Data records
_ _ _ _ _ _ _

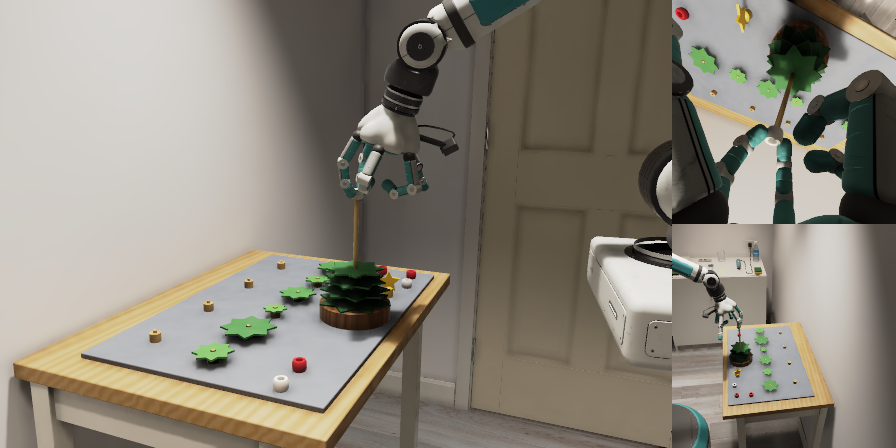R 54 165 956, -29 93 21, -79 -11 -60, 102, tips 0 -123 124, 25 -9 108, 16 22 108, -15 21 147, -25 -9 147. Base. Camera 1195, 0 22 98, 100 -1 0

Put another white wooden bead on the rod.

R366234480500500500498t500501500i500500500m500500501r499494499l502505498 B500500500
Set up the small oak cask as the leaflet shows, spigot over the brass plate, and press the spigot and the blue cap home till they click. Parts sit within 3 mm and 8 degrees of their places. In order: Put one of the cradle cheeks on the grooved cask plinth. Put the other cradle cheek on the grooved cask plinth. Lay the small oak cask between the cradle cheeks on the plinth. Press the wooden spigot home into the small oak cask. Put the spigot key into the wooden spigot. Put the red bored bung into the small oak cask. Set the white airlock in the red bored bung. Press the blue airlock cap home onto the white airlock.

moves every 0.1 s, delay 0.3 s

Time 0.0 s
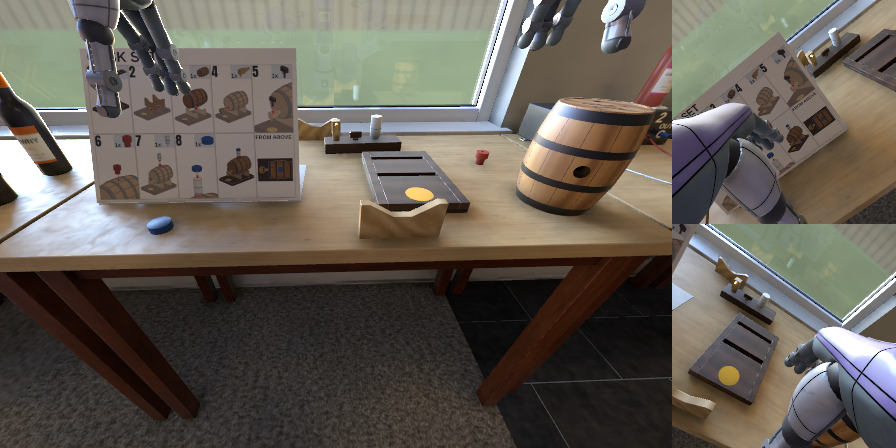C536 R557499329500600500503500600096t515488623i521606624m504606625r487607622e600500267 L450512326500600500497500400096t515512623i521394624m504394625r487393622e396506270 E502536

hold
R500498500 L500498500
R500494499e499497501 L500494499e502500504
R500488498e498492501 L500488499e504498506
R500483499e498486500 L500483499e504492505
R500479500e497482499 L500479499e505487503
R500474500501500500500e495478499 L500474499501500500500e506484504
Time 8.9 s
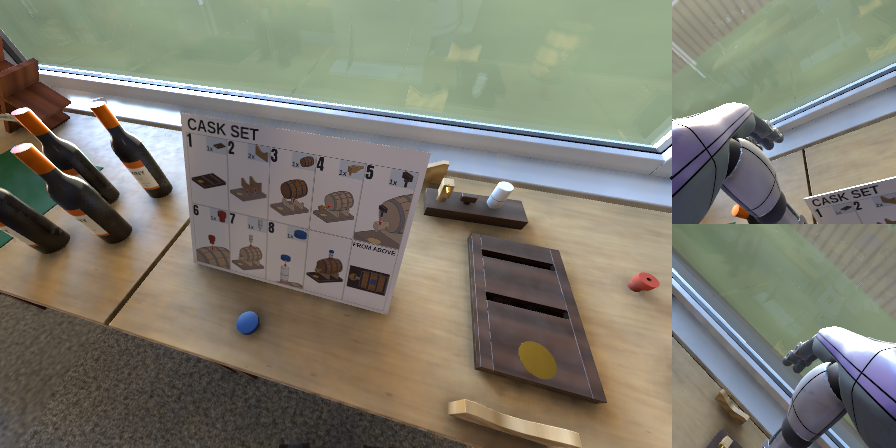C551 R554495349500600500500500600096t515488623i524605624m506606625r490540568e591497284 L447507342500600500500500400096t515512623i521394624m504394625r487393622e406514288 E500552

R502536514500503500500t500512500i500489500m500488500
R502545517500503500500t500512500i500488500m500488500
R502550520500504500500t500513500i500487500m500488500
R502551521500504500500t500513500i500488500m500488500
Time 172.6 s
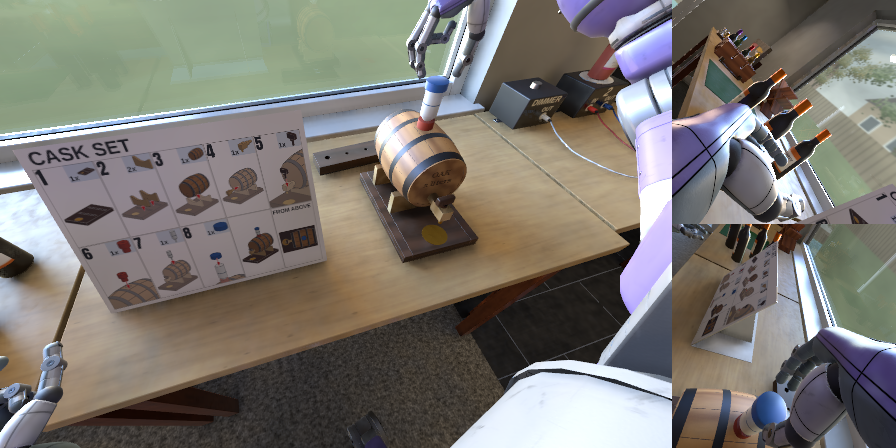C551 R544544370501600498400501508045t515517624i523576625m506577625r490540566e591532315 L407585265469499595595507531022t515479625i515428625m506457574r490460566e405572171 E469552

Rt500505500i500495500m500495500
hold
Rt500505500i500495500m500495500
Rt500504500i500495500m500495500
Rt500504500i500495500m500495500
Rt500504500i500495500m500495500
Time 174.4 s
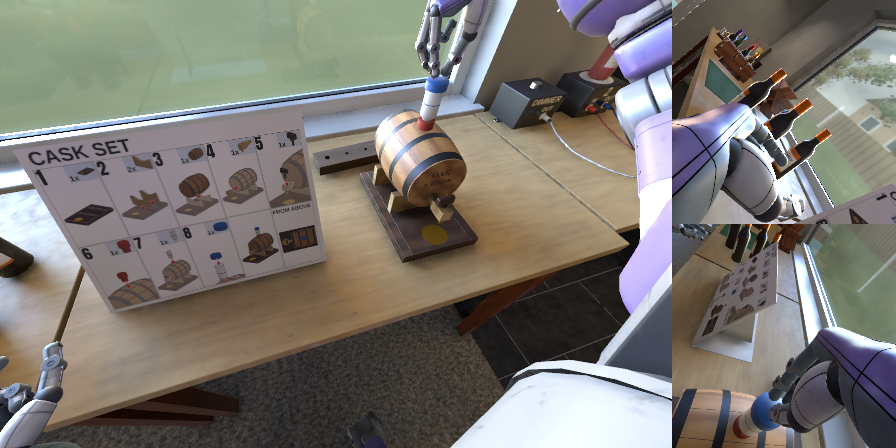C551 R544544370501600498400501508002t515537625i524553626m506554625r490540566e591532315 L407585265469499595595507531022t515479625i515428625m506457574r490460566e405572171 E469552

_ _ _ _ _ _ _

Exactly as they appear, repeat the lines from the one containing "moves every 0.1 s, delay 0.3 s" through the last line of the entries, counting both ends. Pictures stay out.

moves every 0.1 s, delay 0.3 s

Time 0.0 s
C536 R557499329500600500503500600096t515488623i521606624m504606625r487607622e600500267 L450512326500600500497500400096t515512623i521394624m504394625r487393622e396506270 E502536

hold
R500498500 L500498500
R500494499e499497501 L500494499e502500504
R500488498e498492501 L500488499e504498506
R500483499e498486500 L500483499e504492505
R500479500e497482499 L500479499e505487503
R500474500501500500500e495478499 L500474499501500500500e506484504
Time 8.9 s
C551 R554495349500600500500500600096t515488623i524605624m506606625r490540568e591497284 L447507342500600500500500400096t515512623i521394624m504394625r487393622e406514288 E500552

R502536514500503500500t500512500i500489500m500488500
R502545517500503500500t500512500i500488500m500488500
R502550520500504500500t500513500i500487500m500488500
R502551521500504500500t500513500i500488500m500488500
Time 172.6 s
C551 R544544370501600498400501508045t515517624i523576625m506577625r490540566e591532315 L407585265469499595595507531022t515479625i515428625m506457574r490460566e405572171 E469552

Rt500505500i500495500m500495500
hold
Rt500505500i500495500m500495500
Rt500504500i500495500m500495500
Rt500504500i500495500m500495500
Rt500504500i500495500m500495500
Time 174.4 s
C551 R544544370501600498400501508002t515537625i524553626m506554625r490540566e591532315 L407585265469499595595507531022t515479625i515428625m506457574r490460566e405572171 E469552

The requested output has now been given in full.